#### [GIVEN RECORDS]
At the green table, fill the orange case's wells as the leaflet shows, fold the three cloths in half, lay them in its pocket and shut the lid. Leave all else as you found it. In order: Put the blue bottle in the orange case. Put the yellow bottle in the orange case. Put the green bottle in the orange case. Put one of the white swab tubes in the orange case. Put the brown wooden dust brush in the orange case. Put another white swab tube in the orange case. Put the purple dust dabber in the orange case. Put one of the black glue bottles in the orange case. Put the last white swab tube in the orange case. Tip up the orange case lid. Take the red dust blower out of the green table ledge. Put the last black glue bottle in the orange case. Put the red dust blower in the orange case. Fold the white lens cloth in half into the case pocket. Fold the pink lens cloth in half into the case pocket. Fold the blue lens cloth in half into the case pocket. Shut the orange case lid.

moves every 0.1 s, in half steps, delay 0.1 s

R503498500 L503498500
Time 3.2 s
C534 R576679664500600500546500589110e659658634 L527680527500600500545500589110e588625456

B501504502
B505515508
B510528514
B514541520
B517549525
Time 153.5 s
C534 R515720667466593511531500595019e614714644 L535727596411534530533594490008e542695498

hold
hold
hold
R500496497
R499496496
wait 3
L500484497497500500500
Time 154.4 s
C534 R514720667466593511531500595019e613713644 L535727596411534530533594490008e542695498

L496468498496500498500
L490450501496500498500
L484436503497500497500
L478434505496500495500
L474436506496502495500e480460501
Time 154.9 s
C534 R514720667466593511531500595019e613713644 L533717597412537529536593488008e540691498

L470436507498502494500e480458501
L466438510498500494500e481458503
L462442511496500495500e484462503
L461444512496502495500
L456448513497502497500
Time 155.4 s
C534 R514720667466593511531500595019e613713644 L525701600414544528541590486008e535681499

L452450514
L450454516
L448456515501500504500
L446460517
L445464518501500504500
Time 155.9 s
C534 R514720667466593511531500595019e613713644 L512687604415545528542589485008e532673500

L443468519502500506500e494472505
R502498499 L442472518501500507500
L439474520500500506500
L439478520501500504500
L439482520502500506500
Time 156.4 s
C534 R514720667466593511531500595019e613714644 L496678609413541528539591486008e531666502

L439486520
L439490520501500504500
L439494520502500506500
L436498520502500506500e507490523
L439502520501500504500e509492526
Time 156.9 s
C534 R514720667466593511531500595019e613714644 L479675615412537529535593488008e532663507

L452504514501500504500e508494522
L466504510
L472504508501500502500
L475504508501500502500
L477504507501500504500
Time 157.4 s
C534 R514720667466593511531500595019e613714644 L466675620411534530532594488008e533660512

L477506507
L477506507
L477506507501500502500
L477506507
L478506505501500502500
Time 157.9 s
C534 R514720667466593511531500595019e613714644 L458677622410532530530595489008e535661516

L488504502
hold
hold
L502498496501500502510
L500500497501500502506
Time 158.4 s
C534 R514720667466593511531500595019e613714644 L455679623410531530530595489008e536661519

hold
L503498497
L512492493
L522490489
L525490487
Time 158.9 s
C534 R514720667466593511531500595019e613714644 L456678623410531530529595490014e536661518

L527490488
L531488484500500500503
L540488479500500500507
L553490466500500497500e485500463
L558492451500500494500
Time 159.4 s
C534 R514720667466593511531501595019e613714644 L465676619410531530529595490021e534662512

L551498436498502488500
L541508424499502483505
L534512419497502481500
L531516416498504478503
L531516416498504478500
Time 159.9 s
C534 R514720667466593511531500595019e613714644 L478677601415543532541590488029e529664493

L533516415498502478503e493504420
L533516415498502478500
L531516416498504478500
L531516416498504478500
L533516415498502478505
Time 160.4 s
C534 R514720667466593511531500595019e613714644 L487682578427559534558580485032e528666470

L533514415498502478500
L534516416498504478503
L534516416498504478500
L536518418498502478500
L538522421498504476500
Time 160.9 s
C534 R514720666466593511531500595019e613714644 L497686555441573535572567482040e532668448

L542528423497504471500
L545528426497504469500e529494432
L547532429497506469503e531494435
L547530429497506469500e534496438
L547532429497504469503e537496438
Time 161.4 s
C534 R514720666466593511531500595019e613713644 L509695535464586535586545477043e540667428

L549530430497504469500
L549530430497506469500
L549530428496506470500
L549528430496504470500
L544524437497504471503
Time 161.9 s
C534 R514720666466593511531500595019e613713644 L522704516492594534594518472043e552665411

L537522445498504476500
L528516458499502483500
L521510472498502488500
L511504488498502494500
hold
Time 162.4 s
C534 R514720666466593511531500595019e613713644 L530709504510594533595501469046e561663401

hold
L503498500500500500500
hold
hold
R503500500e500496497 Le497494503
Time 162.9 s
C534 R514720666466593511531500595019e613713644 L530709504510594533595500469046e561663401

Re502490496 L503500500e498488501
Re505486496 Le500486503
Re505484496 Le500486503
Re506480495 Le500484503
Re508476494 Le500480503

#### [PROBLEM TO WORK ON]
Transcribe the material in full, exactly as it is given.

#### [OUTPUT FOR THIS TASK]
At the green table, fill the orange case's wells as the leaflet shows, fold the three cloths in half, lay them in its pocket and shut the lid. Leave all else as you found it. In order: Put the blue bottle in the orange case. Put the yellow bottle in the orange case. Put the green bottle in the orange case. Put one of the white swab tubes in the orange case. Put the brown wooden dust brush in the orange case. Put another white swab tube in the orange case. Put the purple dust dabber in the orange case. Put one of the black glue bottles in the orange case. Put the last white swab tube in the orange case. Tip up the orange case lid. Take the red dust blower out of the green table ledge. Put the last black glue bottle in the orange case. Put the red dust blower in the orange case. Fold the white lens cloth in half into the case pocket. Fold the pink lens cloth in half into the case pocket. Fold the blue lens cloth in half into the case pocket. Shut the orange case lid.

moves every 0.1 s, in half steps, delay 0.1 s

R503498500 L503498500
Time 3.2 s
C534 R576679664500600500546500589110e659658634 L527680527500600500545500589110e588625456

B501504502
B505515508
B510528514
B514541520
B517549525
Time 153.5 s
C534 R515720667466593511531500595019e614714644 L535727596411534530533594490008e542695498

hold
hold
hold
R500496497
R499496496
wait 3
L500484497497500500500
Time 154.4 s
C534 R514720667466593511531500595019e613713644 L535727596411534530533594490008e542695498

L496468498496500498500
L490450501496500498500
L484436503497500497500
L478434505496500495500
L474436506496502495500e480460501
Time 154.9 s
C534 R514720667466593511531500595019e613713644 L533717597412537529536593488008e540691498

L470436507498502494500e480458501
L466438510498500494500e481458503
L462442511496500495500e484462503
L461444512496502495500
L456448513497502497500
Time 155.4 s
C534 R514720667466593511531500595019e613713644 L525701600414544528541590486008e535681499

L452450514
L450454516
L448456515501500504500
L446460517
L445464518501500504500
Time 155.9 s
C534 R514720667466593511531500595019e613713644 L512687604415545528542589485008e532673500

L443468519502500506500e494472505
R502498499 L442472518501500507500
L439474520500500506500
L439478520501500504500
L439482520502500506500
Time 156.4 s
C534 R514720667466593511531500595019e613714644 L496678609413541528539591486008e531666502

L439486520
L439490520501500504500
L439494520502500506500
L436498520502500506500e507490523
L439502520501500504500e509492526
Time 156.9 s
C534 R514720667466593511531500595019e613714644 L479675615412537529535593488008e532663507

L452504514501500504500e508494522
L466504510
L472504508501500502500
L475504508501500502500
L477504507501500504500
Time 157.4 s
C534 R514720667466593511531500595019e613714644 L466675620411534530532594488008e533660512

L477506507
L477506507
L477506507501500502500
L477506507
L478506505501500502500
Time 157.9 s
C534 R514720667466593511531500595019e613714644 L458677622410532530530595489008e535661516

L488504502
hold
hold
L502498496501500502510
L500500497501500502506
Time 158.4 s
C534 R514720667466593511531500595019e613714644 L455679623410531530530595489008e536661519

hold
L503498497
L512492493
L522490489
L525490487
Time 158.9 s
C534 R514720667466593511531500595019e613714644 L456678623410531530529595490014e536661518

L527490488
L531488484500500500503
L540488479500500500507
L553490466500500497500e485500463
L558492451500500494500
Time 159.4 s
C534 R514720667466593511531501595019e613714644 L465676619410531530529595490021e534662512

L551498436498502488500
L541508424499502483505
L534512419497502481500
L531516416498504478503
L531516416498504478500
Time 159.9 s
C534 R514720667466593511531500595019e613714644 L478677601415543532541590488029e529664493

L533516415498502478503e493504420
L533516415498502478500
L531516416498504478500
L531516416498504478500
L533516415498502478505
Time 160.4 s
C534 R514720667466593511531500595019e613714644 L487682578427559534558580485032e528666470

L533514415498502478500
L534516416498504478503
L534516416498504478500
L536518418498502478500
L538522421498504476500
Time 160.9 s
C534 R514720666466593511531500595019e613714644 L497686555441573535572567482040e532668448

L542528423497504471500
L545528426497504469500e529494432
L547532429497506469503e531494435
L547530429497506469500e534496438
L547532429497504469503e537496438
Time 161.4 s
C534 R514720666466593511531500595019e613713644 L509695535464586535586545477043e540667428

L549530430497504469500
L549530430497506469500
L549530428496506470500
L549528430496504470500
L544524437497504471503
Time 161.9 s
C534 R514720666466593511531500595019e613713644 L522704516492594534594518472043e552665411

L537522445498504476500
L528516458499502483500
L521510472498502488500
L511504488498502494500
hold
Time 162.4 s
C534 R514720666466593511531500595019e613713644 L530709504510594533595501469046e561663401

hold
L503498500500500500500
hold
hold
R503500500e500496497 Le497494503
Time 162.9 s
C534 R514720666466593511531500595019e613713644 L530709504510594533595500469046e561663401

Re502490496 L503500500e498488501
Re505486496 Le500486503
Re505484496 Le500486503
Re506480495 Le500484503
Re508476494 Le500480503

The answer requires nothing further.